Sector Allocation Strategy
Based on this week’s flow patterns and the 17% bond yield backdrop, here’s how to position your portfolio:
Overweight (35-40%):
- FGN Savings Bonds: 17.121% risk-free beats most equity dividends
- Banking: 12.49% sector momentum with earnings catalysts ahead
- Insurance: 13.83% gain signals dividend sustainability focus
Neutral Weight (25-30%):
- Consumer Goods: 2.18% gain shows steady domestic demand
- Selected Growth Names: NGX Group and mid-cap momentum plays
Underweight (15-20%):
- Oil & Gas: Temporary weakness but watch for reversal above 2,500
- Industrial Goods: 2.94% gain lags market, value emerging
Your Week Ahead Action Plan
Immediate Moves:
- Scale into 17% FGN bonds if conservative income is priority
- Trail banking stops 5% below Friday close while maintaining core positions
- Build watchlists of oil & gas names for sector rotation entry
Key Levels to Monitor:
- All-Share Index: 126,149.59 needs to hold above 125,000 for trend continuation
- Banking Index: 1,457.87 must stay above 1,420 to maintain momentum
- Oil & Gas Index: Break above 2,500 signals sector rotation beginning
- Daily volume: Above ₦25 billion confirms institutional conviction continues
Forward-Looking Analysis
- Technical Roadmap: Immediate resistance sits at 127,000; a decisive close ≥127.5k sets a path to 130k by month-end. Initial support now 123,800 (Thursday’s gap).
- Catalysts:
- Bank earnings (14-18 Jul) – upside beat could extend sector melt-up; miss would spark swift rotation back to defensives.
- July CPI print (due 16 Jul) – any downside surprise ignites consumer-goods rally.
- Crude headline risk – Brent under $80 keeps pressure on Oil & Gas index.
- Bank earnings (14-18 Jul) – upside beat could extend sector melt-up; miss would spark swift rotation back to defensives.
- Breadth Watch: Sustain ≥60 advancers per day to keep rally intact; slip below 40/25 (adv/dec) would flag distribution.
- Liquidity Trigger: Keep an eye on daily value – staying north of ₦25 bn signals funds are still buying strength; sub-₦15 bn could mark exhaustion.
Bottom line for the week of 14 July: Momentum remains your friend, but new highs demand discipline. Let positions run, tighten stops, and be ready to rotate if bank results underwhelm.
The Bottom Line for Your Money
This week proved something fundamental: when the All-Share Index gains 4.26% while 90 stocks advance versus just 16 declining, you’re not seeing speculation—you’re watching institutional repositioning for earnings season and dividend announcements.

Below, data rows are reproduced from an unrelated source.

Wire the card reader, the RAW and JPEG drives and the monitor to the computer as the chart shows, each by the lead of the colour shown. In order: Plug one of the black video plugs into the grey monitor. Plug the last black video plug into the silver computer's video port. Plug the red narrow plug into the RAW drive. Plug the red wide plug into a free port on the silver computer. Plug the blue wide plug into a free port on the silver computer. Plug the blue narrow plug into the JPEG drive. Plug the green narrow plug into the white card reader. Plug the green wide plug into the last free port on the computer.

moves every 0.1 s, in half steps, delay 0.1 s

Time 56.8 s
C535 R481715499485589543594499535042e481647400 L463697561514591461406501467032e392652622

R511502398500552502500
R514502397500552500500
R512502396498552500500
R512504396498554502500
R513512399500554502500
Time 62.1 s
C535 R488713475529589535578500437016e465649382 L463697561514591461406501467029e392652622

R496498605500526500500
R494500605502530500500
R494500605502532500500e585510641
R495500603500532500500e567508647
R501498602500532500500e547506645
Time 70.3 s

The math is compelling: Nigerian Exchange Group delivered 54.85% returns in five days by benefiting from increased trading activity. The Banking sector gained 12.49% on capital raising and earnings optimism. These aren’t lottery tickets—they’re quality businesses finally getting institutional recognition.
Your competitive advantage: While others chase yesterday’s winners, you can position where institutional money is flowing next. The 17% FGN bond yield provides an exceptional risk-free baseline, making equity risk premiums more attractive for quality names.
Whether you’re building wealth for retirement or trading for growth, this week reminded us why following institutional flow patterns—₦107.811 billion in weekly equity turnover—often beats trying to predict where headlines will take markets.
Please note that this analysis is based solely on NGX market data and does not constitute personalized investment advice. Always conduct thorough research and consider your risk tolerance before making any investment decisions.